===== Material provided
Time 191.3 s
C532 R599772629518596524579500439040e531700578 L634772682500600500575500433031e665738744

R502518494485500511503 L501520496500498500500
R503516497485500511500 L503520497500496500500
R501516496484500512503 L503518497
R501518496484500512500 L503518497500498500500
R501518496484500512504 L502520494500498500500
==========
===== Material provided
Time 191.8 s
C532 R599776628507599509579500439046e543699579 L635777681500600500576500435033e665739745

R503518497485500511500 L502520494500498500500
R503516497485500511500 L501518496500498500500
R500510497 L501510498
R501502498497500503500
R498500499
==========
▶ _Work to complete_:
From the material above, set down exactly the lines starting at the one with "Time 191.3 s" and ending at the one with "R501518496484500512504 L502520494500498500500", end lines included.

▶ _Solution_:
Time 191.3 s
C532 R599772629518596524579500439040e531700578 L634772682500600500575500433031e665738744

R502518494485500511503 L501520496500498500500
R503516497485500511500 L503520497500496500500
R501516496484500512503 L503518497
R501518496484500512500 L503518497500498500500
R501518496484500512504 L502520494500498500500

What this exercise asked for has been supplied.